However, be careful with reshaping data! You can accidentally lose the structure of the data.

g = np.reshape(f, (200,25))
plt.pcolormesh(g)

We can also “tile” an array to repeat it many times.

f_tiled = np.tile(f,(3, 2))
plt.pcolormesh(f_tiled)

Another common need is to add an extra dimension to an array. This can be accomplished via indexing with None.

x.shape
x[None, :].shape
x[None, :, None, None].shape

1.5.7. Broadcasting#

Not all the arrays we want to work with will have the same size. One approach would be to manually “expand” our arrays to all be the same size, e.g. using tile. Broadcasting is a more efficient way to multiply arrays of different sizes Numpy has specific rules for how broadcasting works. These can be confusing but are worth learning if you plan to work with Numpy data a lot.

The core concept of broadcasting is telling Numpy which dimensions are supposed to line up with each other.

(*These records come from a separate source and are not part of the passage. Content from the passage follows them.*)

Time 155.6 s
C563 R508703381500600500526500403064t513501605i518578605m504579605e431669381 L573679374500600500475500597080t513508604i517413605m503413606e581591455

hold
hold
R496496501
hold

Image(url='http://scipy-lectures.github.io/_images/numpy_broadcasting.png',
     width=720)

Dimensions are automatically aligned starting with the last dimension. If the last two dimensions have the same length, then the two arrays can be broadcast.

print(f.shape, x.shape)
g = f * x
print(g.shape)
plt.pcolormesh(g)

However, if the last two dimensions are not the same, Numpy cannot just automatically figure it out.

# multiply f by y
print(f.shape, y.shape)
h = f * y

We can help numpy by adding an extra dimension to y at the end. Then the length-50 dimensions will line up.

print(f.shape, y[:, None].shape)
h = f * y[:, None]
print(h.shape)
plt.pcolormesh(h)

1.5.8. Reduction Operations#

In scientific data analysis, we usually start with a lot of data and want to reduce it down in order to make plots of summary tables. Operations that reduce the size of numpy arrays are called “reductions”. There are many different reduction operations. Here we will look at some of the most common ones.

# sum
g.sum()
# mean
g.mean()
# standard deviation
g.std()

A key property of numpy reductions is the ability to operate on just one axis.

# apply on just one axis
g_ymean = g.mean(axis=0)
g_xmean = g.mean(axis=1)
plt.plot(x, g_ymean)
plt.plot(g_xmean, y)

1.5.9. Data Files#

It can be useful to save numpy data into files.

np.save('g.npy', g)

Warning

Numpy .npy files are a convenient way to store temporary data, but they are not considered a robust archival format. Later we will learn about NetCDF, the recommended way to store earth and environmental data.

g_loaded = np.load('g.npy')

np.testing.assert_equal(g, g_loaded)